Tek-Tips is the largest IT community on the Internet today!

Members share and learn making Tek-Tips Forums the best source of peer-reviewed technical information on the Internet!

  • Congratulations Wanet Telecoms Ltd on being selected by the Tek-Tips community for having the most helpful posts in the forums last week. Way to Go!

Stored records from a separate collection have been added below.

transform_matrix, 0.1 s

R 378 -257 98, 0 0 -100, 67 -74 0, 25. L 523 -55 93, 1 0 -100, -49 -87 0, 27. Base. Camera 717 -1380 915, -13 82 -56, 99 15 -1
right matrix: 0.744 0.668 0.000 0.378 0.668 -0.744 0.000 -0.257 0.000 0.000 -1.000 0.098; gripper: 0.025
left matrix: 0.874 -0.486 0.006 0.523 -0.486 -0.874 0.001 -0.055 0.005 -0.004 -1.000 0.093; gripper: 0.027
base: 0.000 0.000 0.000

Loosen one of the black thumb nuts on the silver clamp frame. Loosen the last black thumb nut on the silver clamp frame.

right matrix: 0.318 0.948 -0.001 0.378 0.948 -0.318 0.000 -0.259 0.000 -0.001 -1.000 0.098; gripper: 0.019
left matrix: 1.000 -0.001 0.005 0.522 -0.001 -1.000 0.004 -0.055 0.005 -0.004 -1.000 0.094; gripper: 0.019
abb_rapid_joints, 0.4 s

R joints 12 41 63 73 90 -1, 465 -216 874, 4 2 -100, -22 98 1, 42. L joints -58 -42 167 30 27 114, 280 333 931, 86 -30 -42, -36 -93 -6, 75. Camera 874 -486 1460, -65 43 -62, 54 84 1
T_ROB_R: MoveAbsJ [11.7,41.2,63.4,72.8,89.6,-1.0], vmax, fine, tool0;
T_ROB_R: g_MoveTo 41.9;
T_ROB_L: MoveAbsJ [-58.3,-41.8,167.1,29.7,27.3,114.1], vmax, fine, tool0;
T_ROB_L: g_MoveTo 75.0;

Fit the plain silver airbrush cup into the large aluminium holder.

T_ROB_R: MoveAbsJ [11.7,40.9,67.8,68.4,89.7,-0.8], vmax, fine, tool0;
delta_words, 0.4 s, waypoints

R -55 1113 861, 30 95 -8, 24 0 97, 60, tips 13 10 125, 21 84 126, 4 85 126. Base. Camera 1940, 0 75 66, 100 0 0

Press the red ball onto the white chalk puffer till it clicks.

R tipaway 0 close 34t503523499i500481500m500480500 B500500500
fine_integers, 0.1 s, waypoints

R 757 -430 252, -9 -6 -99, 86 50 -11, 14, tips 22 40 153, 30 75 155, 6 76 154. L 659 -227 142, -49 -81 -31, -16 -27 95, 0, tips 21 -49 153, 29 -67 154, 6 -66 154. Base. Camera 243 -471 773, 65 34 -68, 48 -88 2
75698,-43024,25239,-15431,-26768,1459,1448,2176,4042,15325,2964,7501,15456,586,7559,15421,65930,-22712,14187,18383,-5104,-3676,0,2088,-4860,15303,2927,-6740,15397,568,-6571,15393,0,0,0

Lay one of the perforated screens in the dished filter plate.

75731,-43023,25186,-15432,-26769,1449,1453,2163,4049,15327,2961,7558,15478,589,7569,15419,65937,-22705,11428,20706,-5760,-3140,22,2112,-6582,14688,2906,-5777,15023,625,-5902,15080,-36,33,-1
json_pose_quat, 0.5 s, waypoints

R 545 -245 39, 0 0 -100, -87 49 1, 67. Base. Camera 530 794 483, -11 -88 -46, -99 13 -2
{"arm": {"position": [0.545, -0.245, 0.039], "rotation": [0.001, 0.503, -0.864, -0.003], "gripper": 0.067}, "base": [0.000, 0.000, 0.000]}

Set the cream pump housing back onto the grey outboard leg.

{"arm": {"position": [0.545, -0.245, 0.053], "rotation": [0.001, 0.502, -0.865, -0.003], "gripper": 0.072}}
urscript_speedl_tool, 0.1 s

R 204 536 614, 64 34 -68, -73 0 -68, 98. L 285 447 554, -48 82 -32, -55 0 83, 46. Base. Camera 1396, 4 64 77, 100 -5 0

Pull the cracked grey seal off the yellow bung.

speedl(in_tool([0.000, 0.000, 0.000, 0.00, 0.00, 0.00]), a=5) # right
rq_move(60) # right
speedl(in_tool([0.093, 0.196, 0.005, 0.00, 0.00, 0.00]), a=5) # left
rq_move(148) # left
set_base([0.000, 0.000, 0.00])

BeforeUpdate Cancel Problem 1

Status
Not open for further replies.

wtmckown

Programmer
Mar 19, 2003
121
US
I have an unbound textbox on a form and would like to use it's BeforeUpdate event to validate entries before passing control to an AfterUpdate event. I know I have done this before but my standard method is failing. I am able to use the Cancel argument of the BeforeUpdate event to keep the AfterUpdate event from firing but focus is returned to the text box with the offending value still in it. I want to restore the textbox to the original value if I set the Cancel argument. I normally use ControlName.Undo but it has no effect. I tried sendkeys "{ESC}"....no effect. I tried another invisible textbox that I set to the original value of my textbox in OnEnter but I am simply not allowed to make a change to the textbox value within the BeforeUpdate event. Any ideas how I can Cancel an Update and restore the original value to the textbox?
 
I've had the same problem. Undo simply doesn't work on unbound controls, and if you assign anything to a control's default (Value) property in its BeforeUpdate event, Access gets confused and won't allow it to lose focus. (Setting Cancel also prevents it from losing the focus, but that's expected. You don't want the user to be able to leave the field uncorrected, after all.)

What I do for a workaround is set the TimerInterval to 10 and let the Timer event reload the text box from a saved copy, then set TimerInterval back to 0. The delay is too short for a user to notice.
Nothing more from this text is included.